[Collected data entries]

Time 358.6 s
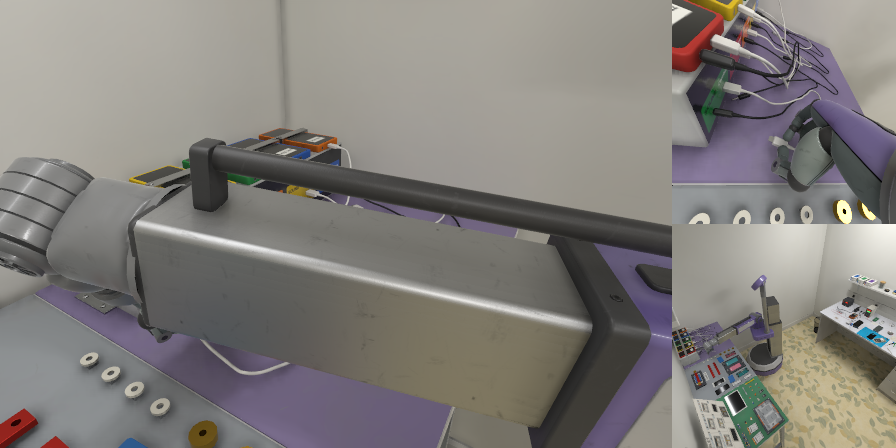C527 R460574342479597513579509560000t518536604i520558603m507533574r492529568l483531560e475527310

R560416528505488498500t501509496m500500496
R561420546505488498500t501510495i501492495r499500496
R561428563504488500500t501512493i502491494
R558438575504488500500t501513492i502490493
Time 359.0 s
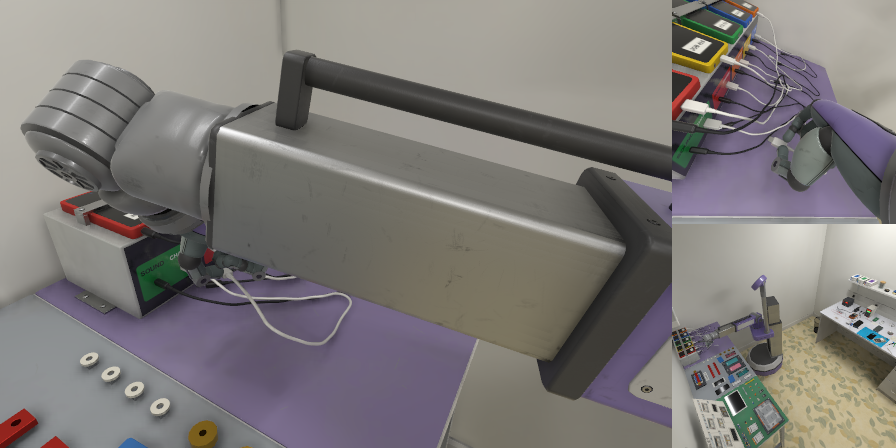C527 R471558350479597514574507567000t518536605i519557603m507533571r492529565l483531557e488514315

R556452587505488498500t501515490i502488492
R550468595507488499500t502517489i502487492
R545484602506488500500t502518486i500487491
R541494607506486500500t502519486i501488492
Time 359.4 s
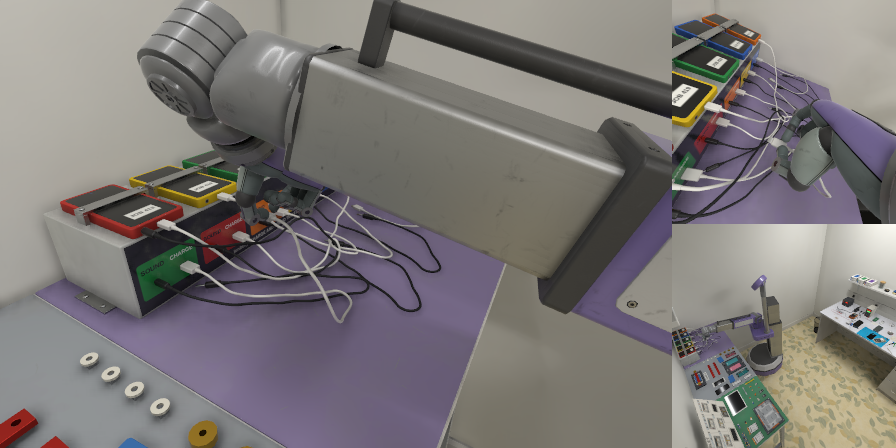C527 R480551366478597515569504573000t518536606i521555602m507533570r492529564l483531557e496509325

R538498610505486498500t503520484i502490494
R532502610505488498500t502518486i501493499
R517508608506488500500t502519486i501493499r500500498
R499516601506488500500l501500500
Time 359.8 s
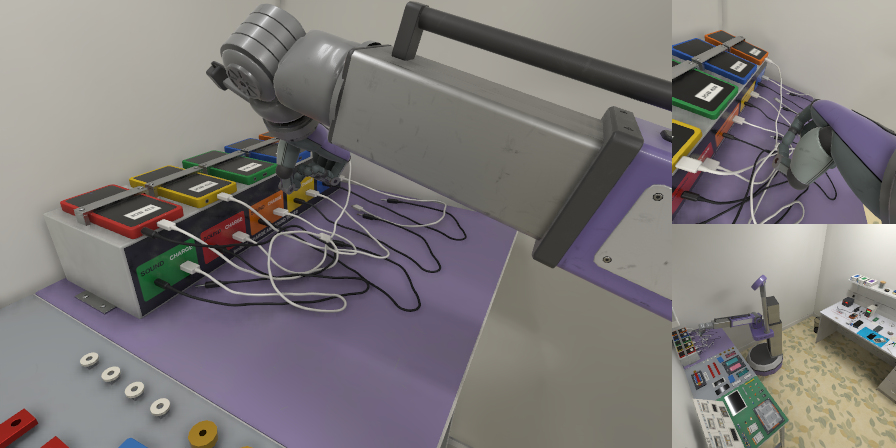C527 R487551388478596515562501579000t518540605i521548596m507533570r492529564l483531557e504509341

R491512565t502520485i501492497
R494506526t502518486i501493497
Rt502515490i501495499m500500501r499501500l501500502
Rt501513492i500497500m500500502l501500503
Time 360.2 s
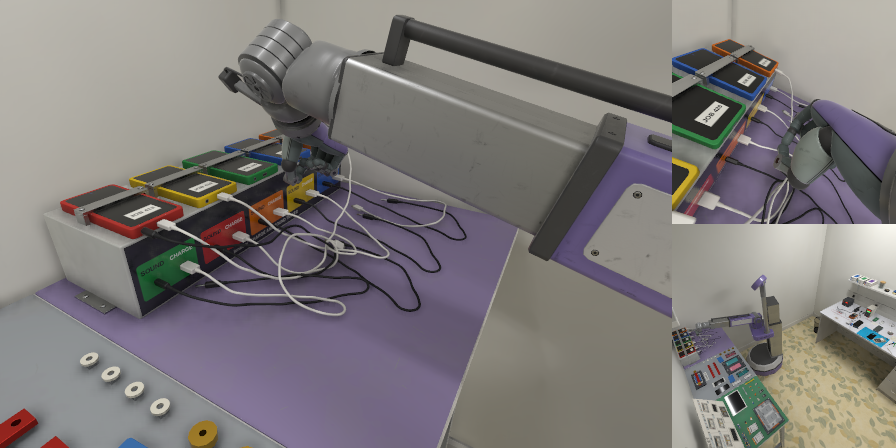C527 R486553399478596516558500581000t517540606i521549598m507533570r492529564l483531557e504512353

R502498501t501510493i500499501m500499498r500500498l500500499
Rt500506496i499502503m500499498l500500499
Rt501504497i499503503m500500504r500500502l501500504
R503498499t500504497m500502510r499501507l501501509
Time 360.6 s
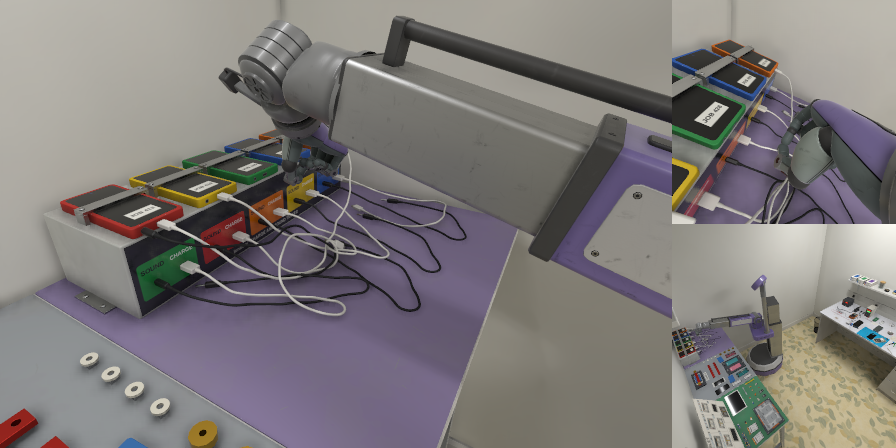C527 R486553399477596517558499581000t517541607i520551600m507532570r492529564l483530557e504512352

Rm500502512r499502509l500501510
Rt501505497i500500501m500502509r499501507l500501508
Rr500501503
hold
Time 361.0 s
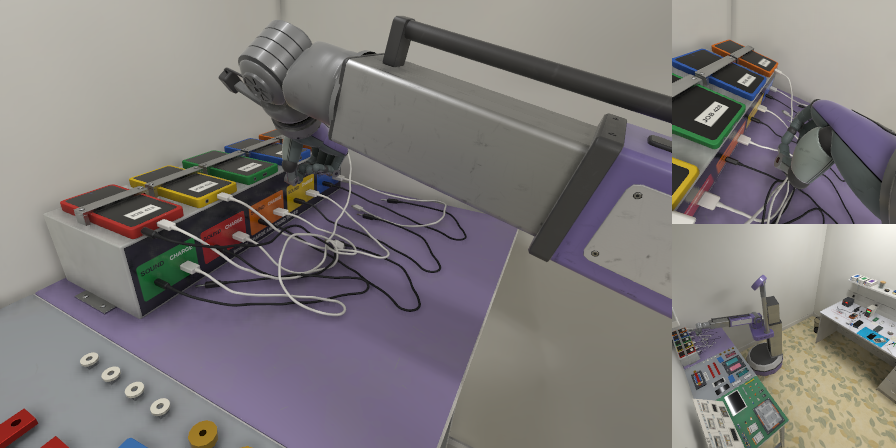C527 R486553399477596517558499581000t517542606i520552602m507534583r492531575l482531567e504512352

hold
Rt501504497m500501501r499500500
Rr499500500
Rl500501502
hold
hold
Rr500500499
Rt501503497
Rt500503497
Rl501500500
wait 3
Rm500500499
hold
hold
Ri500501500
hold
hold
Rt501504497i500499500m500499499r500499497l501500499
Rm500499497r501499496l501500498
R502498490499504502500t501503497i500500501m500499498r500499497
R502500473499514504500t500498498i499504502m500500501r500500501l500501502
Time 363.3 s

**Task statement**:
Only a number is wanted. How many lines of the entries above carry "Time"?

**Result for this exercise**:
8